A question on implied default probability

Hi All,

I have some problems with the following question about implied default probability:

Suppose you want to estimate the implied default probaility for a BB-rated discount corporate bond.

  • The T-bond (a risk-free bond) yields 12% per year.

  • The 1-year BB-rated discount bond yields 15.8% per year.

  • Year 2-year BB-rated discount bond yields 18% per year.

If the recovery rate on BB-rated bond is expected to be 0%, and the marginal default probaility in year 1 is 5%, which of the following is the best estimate of the risk-netural probability that the BB-rated discount bond defaults within next 2 years?

The answer is 9.91%. Is anyone know how to arrive this answer?

Thanks.

Sam, follow the procedure :

((PD x RR)+ (1-PD)(1-RR)) > 1+R

The above has to hold for the investment in bonds. ( Else one would not invest)

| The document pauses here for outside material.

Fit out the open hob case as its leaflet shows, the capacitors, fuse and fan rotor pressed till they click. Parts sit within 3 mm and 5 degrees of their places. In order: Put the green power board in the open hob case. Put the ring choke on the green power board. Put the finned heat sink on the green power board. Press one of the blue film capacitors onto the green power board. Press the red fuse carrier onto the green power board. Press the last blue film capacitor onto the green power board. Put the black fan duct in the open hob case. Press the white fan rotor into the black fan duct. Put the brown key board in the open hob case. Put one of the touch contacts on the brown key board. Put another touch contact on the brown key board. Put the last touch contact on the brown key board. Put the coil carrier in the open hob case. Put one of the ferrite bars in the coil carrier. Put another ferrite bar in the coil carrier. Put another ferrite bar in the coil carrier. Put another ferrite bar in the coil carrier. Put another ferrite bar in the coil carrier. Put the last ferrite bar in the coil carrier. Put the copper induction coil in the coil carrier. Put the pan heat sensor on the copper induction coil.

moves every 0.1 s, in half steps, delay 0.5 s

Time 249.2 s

For 2 years this Probability adjusted value must be > than what it would yield if one were to invest in treasury

Hence, ((PD X RR + (1-PD)(-RR)) (1+Yield of 2 years)^2> (1+Risk Free)^2.

Solve the inequality to get the result.

(Note tha the qs. asks for BEST ESTIMATE, … not exact answer i.e. exact probability of default)

Is this Part 2 stuff? I really hope so…

Yeah Very much. Hope you are not talking about it;s relevance.

Thankis ABAL. I still get many chapters and questions on hand not yet revised.

Hi ABAL,

Just encountered a similar problem but it calculates in this way. However, using this methodology, the answer is 6.85%. I wonder what is wrong with th following methodology:

Calculate 1year forward rate for discount bond: (1.18)^2/1.158 = 20.24%

Then PD = 1- [(1+T-bond yield) / (1+1 year forward rate fo discount bond)] = 1 - (1.12/1.2024) = 6.85%

Sam,

Need th entire problem. In the above problem the RR is not mentioned. Quote the qs.

Meanwhile, how are you scoring in the tests?

Hi ABAL,

The question is as folllows:

The rate on a 1-year Treausry note is 3% and the rate on a 2-year T-note is 4.5%. THe rate on a 1-year corporate note is 5% and the rate on a 2-year corporate note is 6.8%. The implied probability of default on the corporate note in year 2 is closest to:

Answer is 2.4%

I haven’t yet started the whole set of questions in 4-hours limited time. Thanks for your help

Sam,

This is way too easy to solve. Frankly, they have just asked for the z- spread. So 6.8%-4.5%=2.3%. Again assuming RR being 0 (this assumption part is tricky) Just equate Instatantenous PD= Zt/(1-RR), put RR 0 and there is your answer.